On Thu, 14 May 2020, Tao Zhang wrote:

Hi,
FFmpeg supports multiple outputs created out of the same input in the
same process like
ffmpeg -i input -filter_complex '[0:v]yadif,split=3[out1][out2][out3]' \
       -map '[out1]' -s 1280x720 -acodec … -vcodec … output1 \
       -map '[out2]' -s 640x480  -acodec … -vcodec … output2 \
       -map '[out3]' -s 320x240  -acodec … -vcodec … output3
In ffmpeg.c, multiple outputs are processed sequentially like
for (i = 0; i < nb_output_streams; i++)
   encoding one frame;

As below wiki noted, the slowest encoder will slow down the whole
process. Some encoders (like libx264) perform their encoding "threaded
and in the background", but x264_encoder_encode still cost some time.
And it is noticeable when multiple x264_encoder_encodes run in the same thread.
https://trac.ffmpeg.org/wiki/Creating%20multiple%20outputs

For API users, they can use separate thread for multiple encoding in
their own code. But is there any way to rescue command line users?

I am not sure I understand what you want. Processing will still be limited to the slowest encoder, because input processing will still be driven by the slowest encoder, even if the encoders run in separate threads.

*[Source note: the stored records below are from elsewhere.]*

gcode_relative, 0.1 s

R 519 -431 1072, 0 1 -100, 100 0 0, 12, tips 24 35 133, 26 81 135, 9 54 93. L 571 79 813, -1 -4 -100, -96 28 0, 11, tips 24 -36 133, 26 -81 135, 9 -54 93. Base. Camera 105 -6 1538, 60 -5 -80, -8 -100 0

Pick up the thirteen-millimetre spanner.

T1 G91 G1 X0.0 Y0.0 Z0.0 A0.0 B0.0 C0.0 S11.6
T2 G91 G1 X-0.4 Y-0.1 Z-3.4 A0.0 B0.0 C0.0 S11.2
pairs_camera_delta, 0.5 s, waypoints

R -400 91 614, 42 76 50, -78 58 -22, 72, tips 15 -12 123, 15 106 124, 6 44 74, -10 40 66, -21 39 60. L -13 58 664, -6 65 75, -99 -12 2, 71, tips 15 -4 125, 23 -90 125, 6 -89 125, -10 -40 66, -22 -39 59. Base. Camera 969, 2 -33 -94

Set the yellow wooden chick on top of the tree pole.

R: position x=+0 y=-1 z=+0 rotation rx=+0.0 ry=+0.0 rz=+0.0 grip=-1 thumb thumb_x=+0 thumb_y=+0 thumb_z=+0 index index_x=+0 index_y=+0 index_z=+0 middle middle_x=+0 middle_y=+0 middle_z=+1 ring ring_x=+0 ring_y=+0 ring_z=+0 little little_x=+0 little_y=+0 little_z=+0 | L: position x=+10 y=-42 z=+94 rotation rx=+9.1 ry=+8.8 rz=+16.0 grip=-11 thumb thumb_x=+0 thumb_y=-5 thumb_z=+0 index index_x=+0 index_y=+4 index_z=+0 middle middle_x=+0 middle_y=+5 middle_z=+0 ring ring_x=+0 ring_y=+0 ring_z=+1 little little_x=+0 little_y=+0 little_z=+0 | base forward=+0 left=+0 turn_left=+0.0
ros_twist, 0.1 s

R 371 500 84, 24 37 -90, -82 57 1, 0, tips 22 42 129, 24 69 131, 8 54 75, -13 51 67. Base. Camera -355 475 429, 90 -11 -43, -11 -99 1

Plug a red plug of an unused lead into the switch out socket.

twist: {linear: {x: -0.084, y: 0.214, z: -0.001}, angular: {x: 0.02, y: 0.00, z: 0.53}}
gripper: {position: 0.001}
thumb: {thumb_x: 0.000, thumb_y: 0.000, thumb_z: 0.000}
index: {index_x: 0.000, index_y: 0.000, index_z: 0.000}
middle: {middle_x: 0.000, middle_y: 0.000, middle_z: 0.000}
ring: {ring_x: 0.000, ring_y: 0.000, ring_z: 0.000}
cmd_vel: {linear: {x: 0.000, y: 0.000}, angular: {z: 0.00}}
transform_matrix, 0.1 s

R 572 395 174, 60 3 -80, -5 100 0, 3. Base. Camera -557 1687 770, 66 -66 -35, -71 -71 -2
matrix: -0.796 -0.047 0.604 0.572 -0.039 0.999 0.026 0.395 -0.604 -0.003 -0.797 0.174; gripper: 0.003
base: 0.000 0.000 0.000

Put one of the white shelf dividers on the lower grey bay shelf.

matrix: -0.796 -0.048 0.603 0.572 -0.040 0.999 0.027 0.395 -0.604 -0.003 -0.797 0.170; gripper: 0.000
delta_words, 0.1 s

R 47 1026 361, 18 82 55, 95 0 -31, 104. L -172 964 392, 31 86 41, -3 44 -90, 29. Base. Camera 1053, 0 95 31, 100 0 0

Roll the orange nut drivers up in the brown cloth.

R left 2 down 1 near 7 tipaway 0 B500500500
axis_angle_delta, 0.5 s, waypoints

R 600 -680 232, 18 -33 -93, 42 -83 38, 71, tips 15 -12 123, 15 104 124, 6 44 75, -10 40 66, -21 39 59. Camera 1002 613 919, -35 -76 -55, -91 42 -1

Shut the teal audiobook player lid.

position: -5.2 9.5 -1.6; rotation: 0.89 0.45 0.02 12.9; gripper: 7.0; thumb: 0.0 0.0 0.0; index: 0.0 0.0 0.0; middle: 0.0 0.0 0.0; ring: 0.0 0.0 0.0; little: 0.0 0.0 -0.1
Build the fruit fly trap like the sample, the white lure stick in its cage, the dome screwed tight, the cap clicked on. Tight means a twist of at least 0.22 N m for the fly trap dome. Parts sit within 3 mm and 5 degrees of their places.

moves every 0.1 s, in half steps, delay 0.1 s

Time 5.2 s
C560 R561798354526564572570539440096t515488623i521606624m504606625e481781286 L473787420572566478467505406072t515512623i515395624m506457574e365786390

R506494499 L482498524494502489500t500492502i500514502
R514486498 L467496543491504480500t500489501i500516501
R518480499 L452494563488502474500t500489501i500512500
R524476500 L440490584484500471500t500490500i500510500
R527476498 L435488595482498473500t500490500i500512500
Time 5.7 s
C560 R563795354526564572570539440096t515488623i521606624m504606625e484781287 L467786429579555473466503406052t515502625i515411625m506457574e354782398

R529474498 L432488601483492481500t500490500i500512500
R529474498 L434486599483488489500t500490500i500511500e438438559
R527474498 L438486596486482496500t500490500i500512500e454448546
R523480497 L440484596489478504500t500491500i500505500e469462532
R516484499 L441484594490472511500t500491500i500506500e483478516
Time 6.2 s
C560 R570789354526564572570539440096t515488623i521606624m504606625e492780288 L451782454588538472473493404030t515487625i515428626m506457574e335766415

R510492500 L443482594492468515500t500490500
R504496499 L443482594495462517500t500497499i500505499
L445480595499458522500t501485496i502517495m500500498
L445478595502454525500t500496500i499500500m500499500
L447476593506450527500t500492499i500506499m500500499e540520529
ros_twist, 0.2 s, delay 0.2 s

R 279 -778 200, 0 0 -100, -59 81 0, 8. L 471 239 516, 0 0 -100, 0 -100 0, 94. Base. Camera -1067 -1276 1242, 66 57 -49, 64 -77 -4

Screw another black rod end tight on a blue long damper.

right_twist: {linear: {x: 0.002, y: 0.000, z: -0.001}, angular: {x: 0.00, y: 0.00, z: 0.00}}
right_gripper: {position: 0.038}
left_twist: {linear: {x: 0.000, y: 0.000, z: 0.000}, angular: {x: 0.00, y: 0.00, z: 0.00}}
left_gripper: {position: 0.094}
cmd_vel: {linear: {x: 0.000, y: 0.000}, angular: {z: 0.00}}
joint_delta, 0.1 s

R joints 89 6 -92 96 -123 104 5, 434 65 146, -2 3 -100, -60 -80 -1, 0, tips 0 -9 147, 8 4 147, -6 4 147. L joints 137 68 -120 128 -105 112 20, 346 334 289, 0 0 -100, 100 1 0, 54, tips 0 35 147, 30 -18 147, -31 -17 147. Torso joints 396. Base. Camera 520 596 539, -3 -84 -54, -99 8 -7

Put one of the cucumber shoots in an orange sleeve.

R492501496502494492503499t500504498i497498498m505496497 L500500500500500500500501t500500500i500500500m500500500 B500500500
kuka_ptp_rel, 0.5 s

Buffering encoder input frames is not an option, because input frames are uncompressed, therefore huge. So if you want the faster x264 encoder to finish faster, you have to drive it from a different input, ultimately you should run 3 separate encode processes and accept that decoding and yadif processing happens in all 3 cases separately causing some overhead.